Although Isaac was the son of Abraham and the father of Jacob/Israel, he appears in the Genesis narrative more or less as background. He lived 180 years and was the chief of his tribe for 105 of those years.
Age | Event |
36 | Sarah, his mother dies |
40 | Marries his cousin Rebekah |
60 | Rebekah gives birth to twins |
75 | Abraham, his father dies |
100 | Esau marries Beeri the Hittite |
124 | His half-brother Ishmael dies |
125(?) | Jacob returns |
180 | Dies and is buried |
We know next to nothing about most of Isaac’s life. For most of his life, the Genesis narrative is focused on his son Jacob/Israel. While Isaac’s life could not have been uneventful or unremarkable, it is unrecorded.
It is clear from the text that some kind of famine drove Isaac’s household south into the region of the Negev and then north again, eventually settling in the region of Beersheba.
During this period in the south, Isaac interacts with the ruler of a people called Philistines (although they are clearly distinct from the later Philistines in the book of Judges and onward).
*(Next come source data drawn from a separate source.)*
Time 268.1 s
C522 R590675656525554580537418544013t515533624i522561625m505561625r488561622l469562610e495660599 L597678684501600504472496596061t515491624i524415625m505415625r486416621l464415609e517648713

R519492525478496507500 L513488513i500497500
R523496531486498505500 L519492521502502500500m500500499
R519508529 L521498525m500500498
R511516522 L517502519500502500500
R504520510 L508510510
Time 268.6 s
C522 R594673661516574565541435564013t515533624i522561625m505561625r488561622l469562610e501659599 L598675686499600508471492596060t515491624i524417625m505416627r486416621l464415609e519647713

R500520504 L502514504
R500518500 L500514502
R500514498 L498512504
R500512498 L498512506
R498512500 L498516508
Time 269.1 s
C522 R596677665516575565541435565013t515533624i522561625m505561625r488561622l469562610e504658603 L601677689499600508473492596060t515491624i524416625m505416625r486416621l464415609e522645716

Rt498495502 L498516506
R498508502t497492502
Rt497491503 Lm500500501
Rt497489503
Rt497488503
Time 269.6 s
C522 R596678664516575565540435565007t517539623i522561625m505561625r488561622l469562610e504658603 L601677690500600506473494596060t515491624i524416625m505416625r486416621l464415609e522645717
The entire narrative (in Genesis 26) is an echo of Abraham’s own dealings with these people (in Genesis 20).
He lived to see heartbreak. His sons were constantly in competition. His oldest son married Canaanites and rejected the culture and the God of his forefathers. His youngest son tricked him, then spent most of his life building up a competing tribe in Aram before returning to Canaan.
At his death, he had lived to see his grandsons perpetrate heinous acts – the mutilation of a city (Genesis 34), sexual sin (Gen 35:22), and possibly even the worst of all, selling one of their own into slavery (Genesis 37).